Buyback has been a time-tested and popular method for the management to repatriate cash to shareholders and boost the economic value of the company. Tax regimes all-over the world have been slow to react to taxing this method of capital repatriation. India too introduced taxing provisions of sections 46A and 115QA in the Income-tax Act, 1961 (“Act”), around the turn of the millennium. Each of these sections serve different purposes, namely:

  • 115QA – Taxation of buyback of shares of domestic company in the hands of the company
    46A – Taxation of buyback of shares of “other companies” or specified securities of companies, in the hands of shareholders

In this article we will focus on taxation of buyback governed by section 46A of the Act with a pointed eye on buyback of foreign instruments.

Legal provisions

As per provisions of section 46A, buyback of the following cases shall be deemed to be capital gains in the hands of the shareholder:

  • Buyback of shares of foreign companies
  • Buyback of specified securities of any company

As per provisions of section 48, the difference between the cost of acquisition and the value of consideration received is charged as the capital gains in the year in which such shares or other specified securities are repurchased. Further, any cost of improvement and expenditure incurred exclusively for such transfer is also allowable under section 48. Thus, in these cases no buyback tax under section 115QA, is levied in the hands of the company.

“Specified securities” are defined as per section 68 of the Companies Act to include employees’ stock option or other securities as may be notified by the Central Government from time to time.

The context leading to the genesis of section 46A, explains its purpose succinctly. The newly introduced provisions of buyback via the Companies Act ordinance created a void in taxation of the transaction and lacked clarity thereby, taxing it as deemed dividend as per section 2 of the Act. The memorandum to Finance Act 1999 explains as follows:

“…. newly introduced provisions of buy-back of shares has thrown open certain issues in relation to the existing provisions of Income-tax Act. The two principal issues are whether it would give rise to deemed dividend under section 2(22) of the Income-tax Act and whether any capital gains would arise in the hands of the shareholder. The legal position on both the issues are far from clear and settled and there is apprehension that there will be unnecessary litigation unless the issues are clarified with finality. It is, therefore, proposed to amend clause (22) of section 2 of the Income-tax Act by inserting a new clause to provide that dividend does not include any payment made by a company on purchase of its own shares in accordance with the provisions contained in section 77 of the Companies Act, 1956….”

Here, the author wishes to interject the logical flow of thought, referring to CBDT Circular No.6/2016. The Circular states that shares and other securities can be held either as capital assets or stock-in-trade/ trading assets or both. It further states that, in respect of listed shares and securities if the assessee itself, irrespective of the period of holding the listed shares and securities, opts to treat them as stock-in-trade, the income arising from transfer of such shares/securities would be treated as business income. Therefore, the author wants the readers to appreciate a scenario where shares are held as stock-in-trade rather than as investments.
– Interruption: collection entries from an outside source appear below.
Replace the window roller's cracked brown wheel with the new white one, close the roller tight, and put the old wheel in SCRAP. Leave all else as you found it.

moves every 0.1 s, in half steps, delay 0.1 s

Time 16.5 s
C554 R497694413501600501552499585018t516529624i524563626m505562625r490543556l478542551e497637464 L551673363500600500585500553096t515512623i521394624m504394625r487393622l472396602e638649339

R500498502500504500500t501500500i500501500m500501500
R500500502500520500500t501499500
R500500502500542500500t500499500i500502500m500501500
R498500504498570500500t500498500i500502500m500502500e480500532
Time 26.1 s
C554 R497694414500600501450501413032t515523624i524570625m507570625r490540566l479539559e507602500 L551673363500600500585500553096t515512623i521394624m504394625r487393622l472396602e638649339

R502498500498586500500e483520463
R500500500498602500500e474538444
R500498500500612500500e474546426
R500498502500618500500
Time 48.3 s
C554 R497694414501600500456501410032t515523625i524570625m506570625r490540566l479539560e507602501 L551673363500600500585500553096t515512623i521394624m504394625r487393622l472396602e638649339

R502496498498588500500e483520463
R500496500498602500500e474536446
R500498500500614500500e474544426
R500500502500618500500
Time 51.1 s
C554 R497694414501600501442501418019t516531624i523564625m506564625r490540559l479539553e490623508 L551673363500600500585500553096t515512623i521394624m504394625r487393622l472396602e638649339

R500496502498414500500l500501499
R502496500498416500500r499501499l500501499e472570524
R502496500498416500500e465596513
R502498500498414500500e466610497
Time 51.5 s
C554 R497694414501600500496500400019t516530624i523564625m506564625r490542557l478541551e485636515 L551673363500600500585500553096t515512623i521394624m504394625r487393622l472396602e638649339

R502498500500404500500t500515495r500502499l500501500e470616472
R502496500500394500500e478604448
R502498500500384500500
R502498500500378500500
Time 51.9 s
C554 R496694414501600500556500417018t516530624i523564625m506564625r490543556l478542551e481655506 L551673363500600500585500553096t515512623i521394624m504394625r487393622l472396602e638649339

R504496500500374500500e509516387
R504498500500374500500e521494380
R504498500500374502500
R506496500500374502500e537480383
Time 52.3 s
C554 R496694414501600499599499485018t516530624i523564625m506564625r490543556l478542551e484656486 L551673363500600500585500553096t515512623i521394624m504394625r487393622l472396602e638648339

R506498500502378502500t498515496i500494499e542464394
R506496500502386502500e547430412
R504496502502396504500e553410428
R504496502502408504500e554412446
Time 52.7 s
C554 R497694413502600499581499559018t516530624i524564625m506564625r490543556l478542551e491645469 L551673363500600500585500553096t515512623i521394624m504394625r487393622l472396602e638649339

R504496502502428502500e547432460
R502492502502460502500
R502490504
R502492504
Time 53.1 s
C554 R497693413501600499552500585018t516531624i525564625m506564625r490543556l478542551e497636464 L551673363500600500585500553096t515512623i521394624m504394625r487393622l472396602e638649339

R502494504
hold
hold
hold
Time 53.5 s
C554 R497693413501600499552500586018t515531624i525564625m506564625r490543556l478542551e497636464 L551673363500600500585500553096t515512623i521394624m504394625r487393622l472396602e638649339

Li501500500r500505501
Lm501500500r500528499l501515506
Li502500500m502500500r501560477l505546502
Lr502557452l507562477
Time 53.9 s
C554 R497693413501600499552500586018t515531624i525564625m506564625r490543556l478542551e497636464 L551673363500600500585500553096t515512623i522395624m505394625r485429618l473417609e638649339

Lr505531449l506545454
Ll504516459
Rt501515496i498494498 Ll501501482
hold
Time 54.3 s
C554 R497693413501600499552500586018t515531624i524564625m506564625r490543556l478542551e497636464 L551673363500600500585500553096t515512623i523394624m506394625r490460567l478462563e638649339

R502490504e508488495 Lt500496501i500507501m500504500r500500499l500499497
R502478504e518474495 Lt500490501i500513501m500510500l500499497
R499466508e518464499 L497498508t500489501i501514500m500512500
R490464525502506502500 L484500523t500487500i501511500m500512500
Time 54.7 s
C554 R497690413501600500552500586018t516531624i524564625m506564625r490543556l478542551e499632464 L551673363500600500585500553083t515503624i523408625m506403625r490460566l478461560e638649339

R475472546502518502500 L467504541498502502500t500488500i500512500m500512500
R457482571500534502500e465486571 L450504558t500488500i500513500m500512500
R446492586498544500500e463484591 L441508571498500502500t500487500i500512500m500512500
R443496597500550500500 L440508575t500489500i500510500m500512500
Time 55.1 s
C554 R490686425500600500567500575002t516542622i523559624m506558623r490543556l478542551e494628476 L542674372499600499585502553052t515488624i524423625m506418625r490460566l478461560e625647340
It is also pertinent to note the usage of the word “consideration”, which indicates that not only currency but consideration received in any form such as property/virtual digital assets, shall be included. The rudimentary classification of instruments as shares and debentures is also required to truly appreciate the application of this section. This becomes very important for Indian resident corporates and individuals in the light of the new ODI rules and regulations introduced.